In 2010, the Pension Benefit Guaranty Corporation (PBGC) reported that it was holding $197 million in unclaimed pension benefits from terminated defined-benefit pension plans for 36,000 people. Clearly, the problem of losing track of employer-sponsored retirement plans in a job change is not an uncommon problem. If you have assets in retirement plans or even non-retirement assets in accounts with financial institutions, don't leave your hard-earned money behind. In this article we'll show you where and how those gaps can occur.
The PBGC report represents only a fraction of hard-earned assets left behind - the reasons for the "abandonment" include the owners' lack of awareness of those benefits, and decedents' failure to inform their beneficiaries about the assets they are designated to inherit. Besides the defined-benefit pension assets transferred to the PBGC, there are those assets in defined-contribution plans belonging to former participants who cannot be located, and IRA accounts for clients whom financial institutions are also unable to locate. The assets in defined-contribution plans are likely forfeited (returned to the plan) and the IRA assets escheated to the individuals' state of residence on record with the financial institution.
Take Your Money with You
If you leave your job and you are eligible to withdraw your retirement plan assets, consider rolling over the balance to an IRA or to the retirement plan maintained by your new employer
. Though not recommended, even withdrawing the amount and including it in your taxable income instead of rolling it over may be better than leaving it behind. Of course, before you elect to roll over amounts to your new employer's retirement plan, check with the plan administrator that the plan has been designed to accept rollovers. Maintain a List of Your Assets for Your Beneficiaries
If you do not know whether you are entitled to benefits, ask your employer. Sometimes individuals accumulate assets in retirement plans without even being aware of it. Causes for that happening include employees not understanding benefits statements and other communication about the benefits.
Some individuals keep the identity of their beneficiaries secret for various reasons.
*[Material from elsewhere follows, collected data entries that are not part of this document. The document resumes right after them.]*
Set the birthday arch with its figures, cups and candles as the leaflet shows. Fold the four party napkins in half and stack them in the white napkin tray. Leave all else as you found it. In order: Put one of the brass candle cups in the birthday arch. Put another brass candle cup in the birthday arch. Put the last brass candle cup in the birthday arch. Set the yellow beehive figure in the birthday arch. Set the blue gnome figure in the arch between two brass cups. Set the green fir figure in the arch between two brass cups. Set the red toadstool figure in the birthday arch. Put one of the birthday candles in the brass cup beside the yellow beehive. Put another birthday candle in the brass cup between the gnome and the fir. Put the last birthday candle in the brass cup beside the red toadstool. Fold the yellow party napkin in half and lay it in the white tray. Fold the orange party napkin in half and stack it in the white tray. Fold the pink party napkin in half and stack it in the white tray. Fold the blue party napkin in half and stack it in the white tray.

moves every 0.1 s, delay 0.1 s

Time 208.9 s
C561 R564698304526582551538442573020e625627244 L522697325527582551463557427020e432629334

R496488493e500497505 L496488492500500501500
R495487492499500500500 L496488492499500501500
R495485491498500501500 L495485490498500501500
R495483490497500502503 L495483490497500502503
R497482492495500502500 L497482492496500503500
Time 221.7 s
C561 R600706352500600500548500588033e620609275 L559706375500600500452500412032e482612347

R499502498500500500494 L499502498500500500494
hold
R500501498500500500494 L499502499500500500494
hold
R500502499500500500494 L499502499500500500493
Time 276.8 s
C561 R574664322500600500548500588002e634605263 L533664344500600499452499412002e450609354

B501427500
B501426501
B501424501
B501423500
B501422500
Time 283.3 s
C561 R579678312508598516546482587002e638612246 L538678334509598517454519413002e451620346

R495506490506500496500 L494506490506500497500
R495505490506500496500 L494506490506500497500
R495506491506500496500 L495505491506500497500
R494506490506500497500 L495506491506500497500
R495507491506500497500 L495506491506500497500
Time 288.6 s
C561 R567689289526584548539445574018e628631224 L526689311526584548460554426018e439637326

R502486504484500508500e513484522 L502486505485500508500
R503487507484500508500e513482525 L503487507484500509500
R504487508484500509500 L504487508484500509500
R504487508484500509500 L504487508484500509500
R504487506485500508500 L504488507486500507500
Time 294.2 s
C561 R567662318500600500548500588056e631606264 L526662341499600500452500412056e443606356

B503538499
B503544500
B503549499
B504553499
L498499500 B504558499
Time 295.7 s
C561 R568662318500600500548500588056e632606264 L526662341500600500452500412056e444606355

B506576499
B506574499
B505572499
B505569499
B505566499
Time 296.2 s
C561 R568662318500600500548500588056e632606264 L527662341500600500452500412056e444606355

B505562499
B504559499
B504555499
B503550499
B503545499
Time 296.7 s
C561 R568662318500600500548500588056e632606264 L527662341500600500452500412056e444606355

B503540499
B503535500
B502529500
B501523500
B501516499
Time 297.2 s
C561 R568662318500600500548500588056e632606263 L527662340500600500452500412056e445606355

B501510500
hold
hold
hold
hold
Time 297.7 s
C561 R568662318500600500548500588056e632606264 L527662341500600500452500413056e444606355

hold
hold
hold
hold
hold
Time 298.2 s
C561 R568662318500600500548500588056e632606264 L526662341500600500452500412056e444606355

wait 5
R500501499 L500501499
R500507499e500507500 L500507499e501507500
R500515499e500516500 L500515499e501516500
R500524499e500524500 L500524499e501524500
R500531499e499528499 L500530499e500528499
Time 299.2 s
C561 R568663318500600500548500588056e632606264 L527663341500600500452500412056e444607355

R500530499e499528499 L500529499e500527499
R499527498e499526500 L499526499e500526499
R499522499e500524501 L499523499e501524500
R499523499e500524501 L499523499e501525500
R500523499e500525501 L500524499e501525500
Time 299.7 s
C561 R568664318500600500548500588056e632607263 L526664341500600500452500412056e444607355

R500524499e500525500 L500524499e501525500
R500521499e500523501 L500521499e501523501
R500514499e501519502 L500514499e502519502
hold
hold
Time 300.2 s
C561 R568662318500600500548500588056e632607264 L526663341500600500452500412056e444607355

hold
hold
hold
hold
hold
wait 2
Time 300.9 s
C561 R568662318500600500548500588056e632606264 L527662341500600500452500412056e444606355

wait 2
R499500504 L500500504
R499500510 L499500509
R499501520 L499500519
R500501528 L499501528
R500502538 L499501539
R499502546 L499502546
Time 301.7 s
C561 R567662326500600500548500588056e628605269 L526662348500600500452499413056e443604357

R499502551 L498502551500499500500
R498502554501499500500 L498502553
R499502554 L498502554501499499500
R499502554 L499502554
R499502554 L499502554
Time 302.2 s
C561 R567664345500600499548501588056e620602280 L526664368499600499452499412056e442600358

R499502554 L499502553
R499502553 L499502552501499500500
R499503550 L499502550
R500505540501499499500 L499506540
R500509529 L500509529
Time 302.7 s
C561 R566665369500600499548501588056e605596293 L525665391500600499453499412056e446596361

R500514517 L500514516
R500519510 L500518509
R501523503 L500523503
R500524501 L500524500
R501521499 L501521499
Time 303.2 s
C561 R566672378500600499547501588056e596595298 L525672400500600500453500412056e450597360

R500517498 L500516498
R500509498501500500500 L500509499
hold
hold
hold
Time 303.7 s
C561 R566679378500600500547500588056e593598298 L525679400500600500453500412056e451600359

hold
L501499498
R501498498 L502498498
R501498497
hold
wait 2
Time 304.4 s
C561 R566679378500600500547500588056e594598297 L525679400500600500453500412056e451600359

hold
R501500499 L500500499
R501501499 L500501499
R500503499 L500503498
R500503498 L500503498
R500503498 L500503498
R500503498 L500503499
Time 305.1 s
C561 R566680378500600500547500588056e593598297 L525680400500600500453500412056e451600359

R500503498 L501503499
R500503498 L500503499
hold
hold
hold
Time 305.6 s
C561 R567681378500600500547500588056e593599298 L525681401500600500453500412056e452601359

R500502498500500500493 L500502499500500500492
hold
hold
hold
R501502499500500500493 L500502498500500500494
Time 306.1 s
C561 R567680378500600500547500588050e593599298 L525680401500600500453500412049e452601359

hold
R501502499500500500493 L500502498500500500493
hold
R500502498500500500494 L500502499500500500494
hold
Unfortunately, this can result in beneficiaries never knowing about the assets to which they are entitled.
Maintain a List of Your Assets for Your Beneficiaries
You can, however, avoid this even if you do not want to inform your heirs of their beneficiary status for your assets while you are alive. Maintain a list of the assets and the designated beneficiaries along with the documents to be reviewed after your death. You can include this list in your will or give it to your attorney, executor or other party who will share the information with your beneficiaries.
Tell Your Financial Institution When You Move
It is a good idea to maintain a list of financial institutions and former employers with which you own accounts or assets in retirement plans. That way you know who to inform of your new address when you move.
And even if you do give notice of your new address, don't assume that records are indeed updated. Instead, be cognizant of the mail that you are receiving and what may be missing. If you haven't received something from an institution for some time, it may mean your request for change of address may not have been processed. Or, it may mean the identity or name of your financial institution or former employer has changed as a result of mergers, acquisitions and/or other transactions. By keeping track of your mail, you also keep track of those who hold your assets.
That May Not be Junk Mail from Your Financial Institution
If your financial institution often sends you advertisements for new services and/or products that you usually discard, you may get into the habit of discarding everything except your account statement. However, this may be unwise. Even though your financial institution may send junk mail, it will also send important information such as the name or ownership change of the institution. Be sure to check all mail from these organizations before tossing them out.
Is It Too Late?
If you are not sure if you have left assets behind, you can check with your former employer/s and financial institutions to verify. Submit your inquiry in writing, and include as much relevant detail as possible, such as the dates you started and finished your tenure with the employer, your address while you were with the organization and your current address, as well as any identification number that was assigned to you by the organization.
For defined-benefit pension assets, check with the PBGC to determine if they are holding pension assets for you. You can even check on behalf of a friend or a relative.
For IRAs, if your financial institution is unable to locate your assets, check with the state escheator to see if your assets have been escheated to the state. States usually publish a list of names of individuals whose property has been escheated. The list is published in a report titled Notice of Names of Persons Appearing to be Owners of Abandoned Property. This notice is published by county. If you are looking for escheated assets, look for the notice in the county where the financial institution that last had record of your address was located. Many states also make the information available on their websites, making it easier and faster for you to search for your assets.
Proper maintenance of documents is an integral part of effectively managing your financial affairs. Proper maintenance means keeping up-to-date records of your assets, accounts and financial institution with which the accounts are held. Also, as we indicated earlier, your records are meaningless for your heirs unless you ensure that they will be notified when necessary. If you engage the services of a financial and/or estate planner, know who to contact should it become necessary, and ensure your heirs know this as well. These are just a few of the steps you need to take to be sure your hard-earned assets are used in accordance with your wishes.